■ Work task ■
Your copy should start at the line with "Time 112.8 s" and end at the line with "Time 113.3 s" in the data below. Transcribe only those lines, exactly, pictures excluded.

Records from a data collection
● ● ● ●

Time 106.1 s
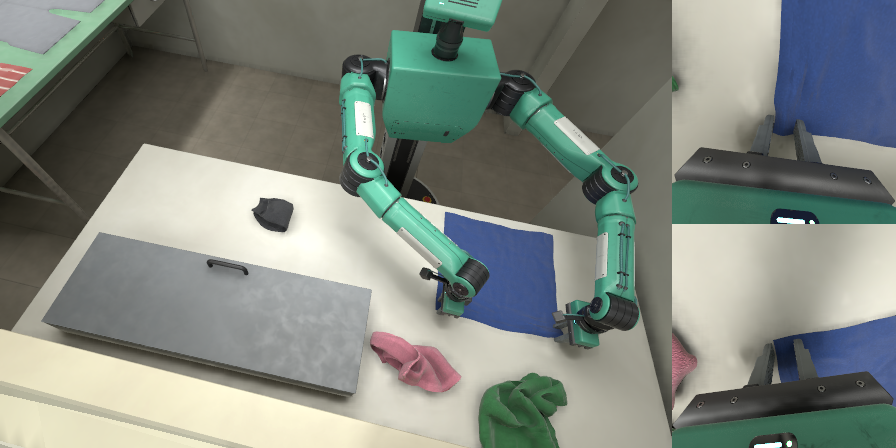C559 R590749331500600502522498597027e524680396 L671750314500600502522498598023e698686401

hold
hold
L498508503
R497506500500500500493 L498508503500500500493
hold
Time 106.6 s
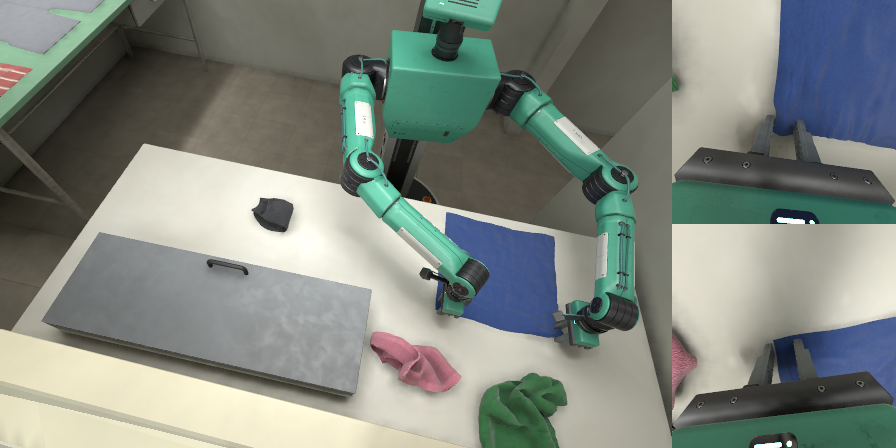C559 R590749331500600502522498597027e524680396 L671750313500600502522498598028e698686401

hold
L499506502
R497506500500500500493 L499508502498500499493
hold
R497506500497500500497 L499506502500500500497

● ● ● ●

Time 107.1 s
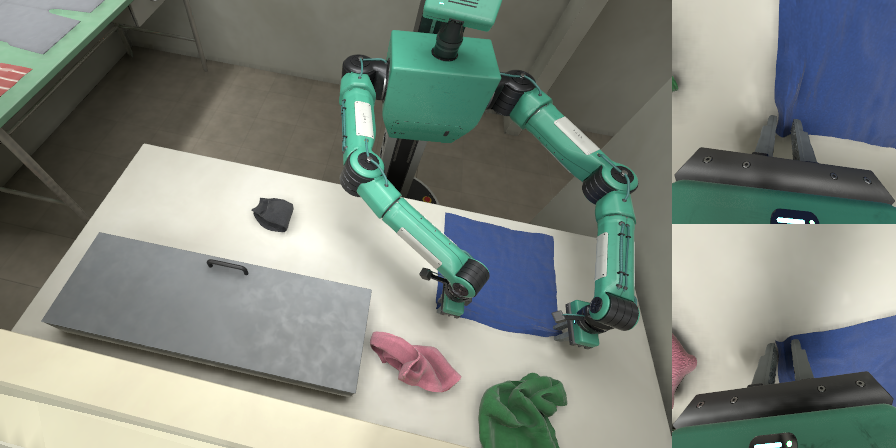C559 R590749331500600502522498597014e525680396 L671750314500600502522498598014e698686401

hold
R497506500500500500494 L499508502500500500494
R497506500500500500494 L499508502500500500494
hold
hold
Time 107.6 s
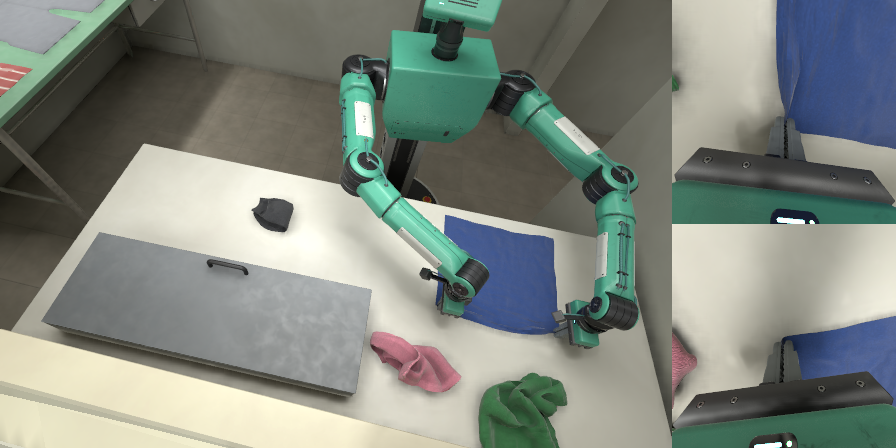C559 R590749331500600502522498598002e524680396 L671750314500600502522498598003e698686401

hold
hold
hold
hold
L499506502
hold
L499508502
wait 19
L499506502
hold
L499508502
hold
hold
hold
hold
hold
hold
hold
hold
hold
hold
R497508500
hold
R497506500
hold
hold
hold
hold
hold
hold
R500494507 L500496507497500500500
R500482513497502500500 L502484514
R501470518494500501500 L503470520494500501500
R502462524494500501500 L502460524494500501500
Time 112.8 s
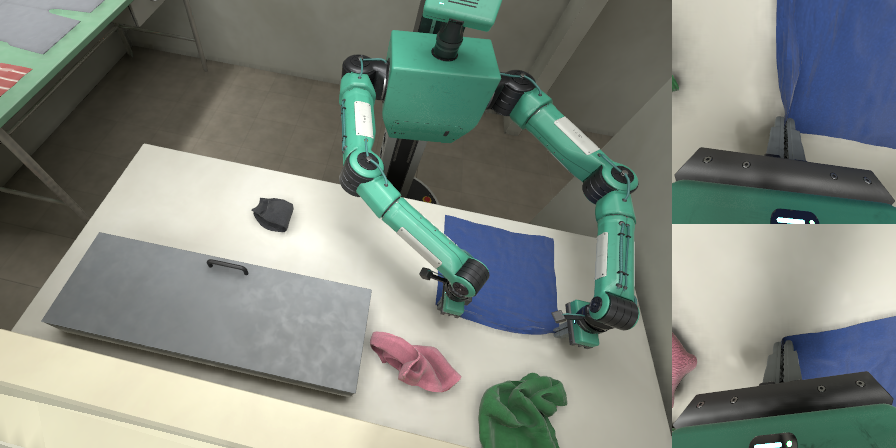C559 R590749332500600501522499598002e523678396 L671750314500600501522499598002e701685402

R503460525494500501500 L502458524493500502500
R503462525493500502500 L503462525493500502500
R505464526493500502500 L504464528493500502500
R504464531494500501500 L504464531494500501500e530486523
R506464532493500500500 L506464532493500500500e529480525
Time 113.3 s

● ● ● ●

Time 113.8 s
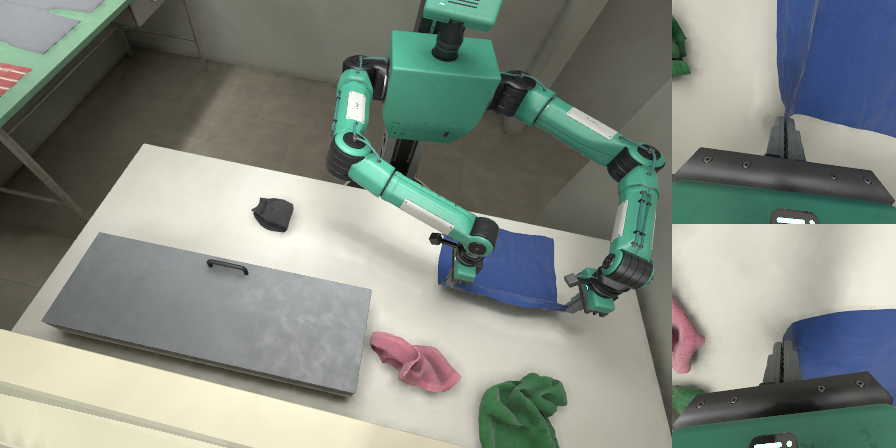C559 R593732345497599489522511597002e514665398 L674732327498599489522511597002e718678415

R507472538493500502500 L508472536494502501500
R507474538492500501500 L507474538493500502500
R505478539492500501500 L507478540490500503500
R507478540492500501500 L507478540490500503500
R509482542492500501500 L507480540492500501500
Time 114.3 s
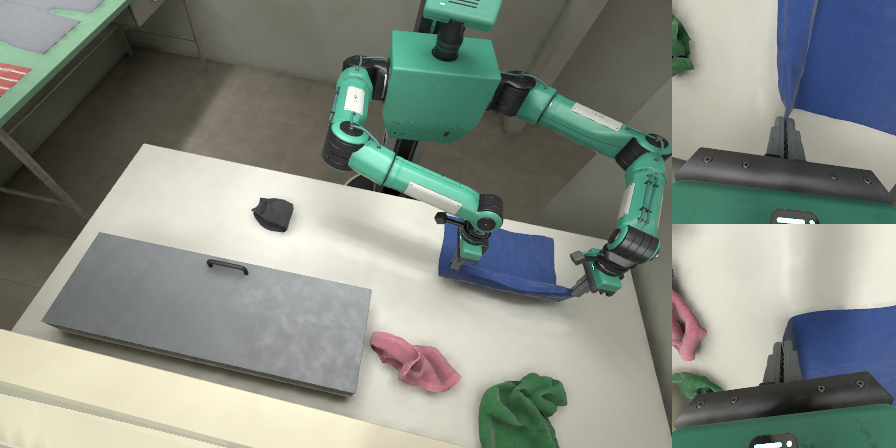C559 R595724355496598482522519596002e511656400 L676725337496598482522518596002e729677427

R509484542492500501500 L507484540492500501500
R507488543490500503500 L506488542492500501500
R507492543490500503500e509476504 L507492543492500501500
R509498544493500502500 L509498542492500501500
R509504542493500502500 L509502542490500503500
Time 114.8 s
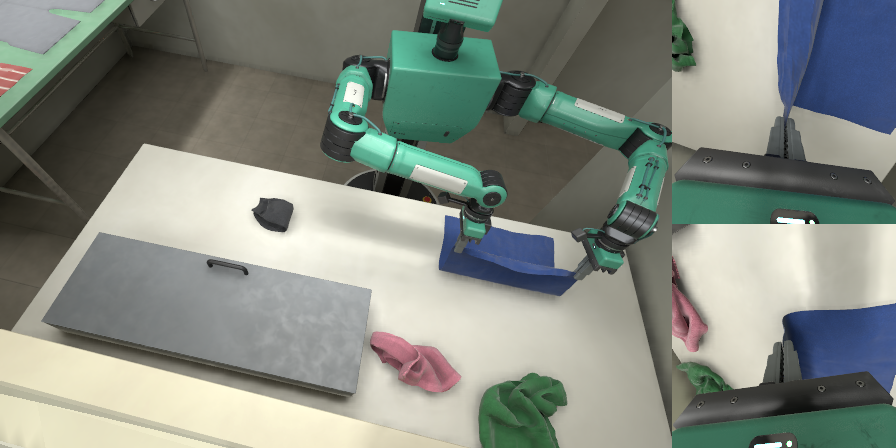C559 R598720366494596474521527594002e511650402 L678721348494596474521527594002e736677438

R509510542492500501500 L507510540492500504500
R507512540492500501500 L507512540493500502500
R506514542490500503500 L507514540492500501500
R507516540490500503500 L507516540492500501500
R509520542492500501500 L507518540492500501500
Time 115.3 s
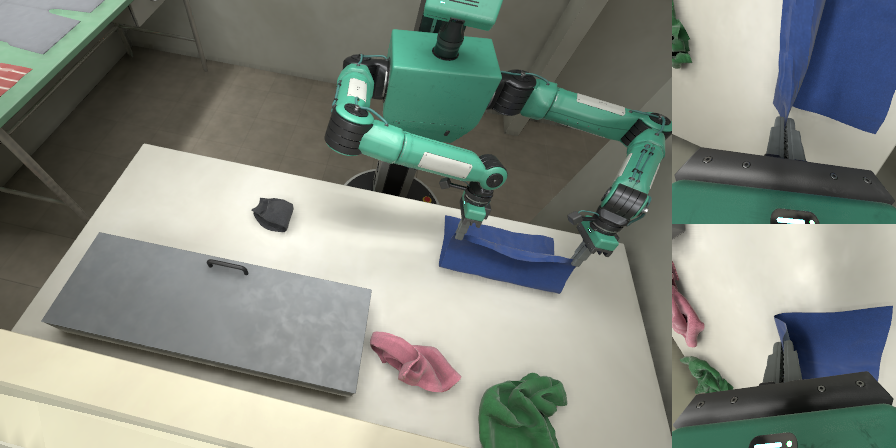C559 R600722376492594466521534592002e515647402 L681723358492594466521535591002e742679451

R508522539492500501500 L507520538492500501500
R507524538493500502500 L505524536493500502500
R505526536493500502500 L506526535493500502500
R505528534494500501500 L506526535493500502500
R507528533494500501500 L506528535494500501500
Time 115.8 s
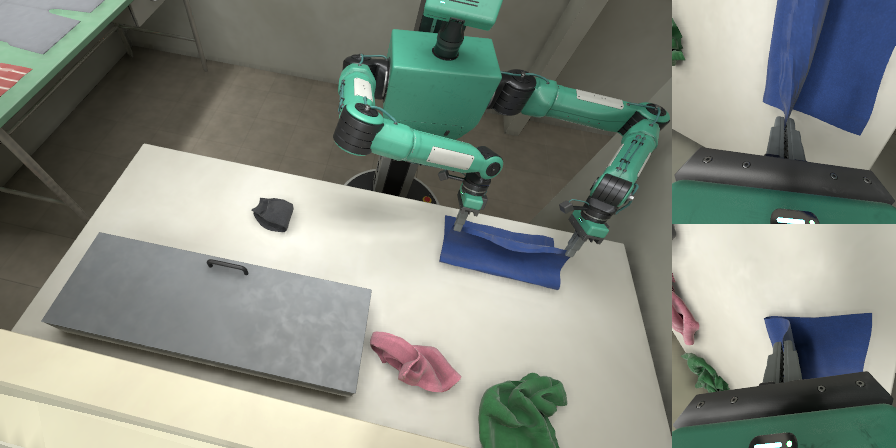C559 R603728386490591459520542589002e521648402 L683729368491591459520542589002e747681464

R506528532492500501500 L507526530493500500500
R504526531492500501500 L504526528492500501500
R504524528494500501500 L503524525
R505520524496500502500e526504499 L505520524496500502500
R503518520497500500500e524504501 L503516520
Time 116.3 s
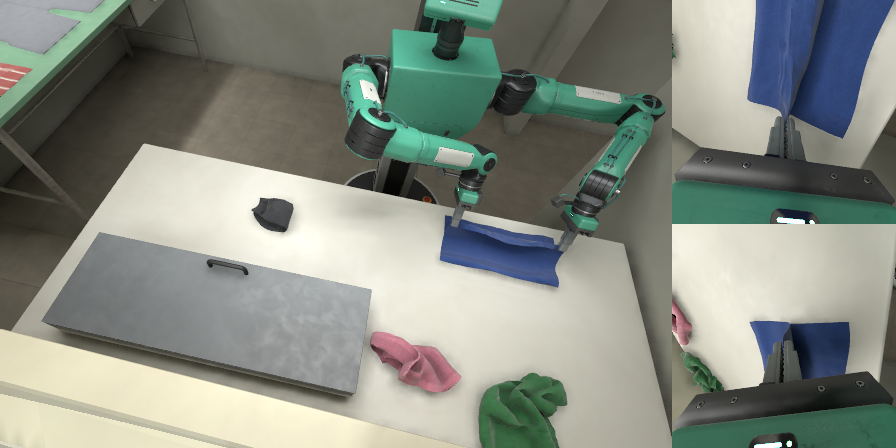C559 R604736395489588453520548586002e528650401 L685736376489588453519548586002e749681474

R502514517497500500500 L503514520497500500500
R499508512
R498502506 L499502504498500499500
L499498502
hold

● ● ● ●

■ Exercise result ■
Time 112.8 s
C559 R590749332500600501522499598002e523678396 L671750314500600501522499598002e701685402

R503460525494500501500 L502458524493500502500
R503462525493500502500 L503462525493500502500
R505464526493500502500 L504464528493500502500
R504464531494500501500 L504464531494500501500e530486523
R506464532493500500500 L506464532493500500500e529480525
Time 113.3 s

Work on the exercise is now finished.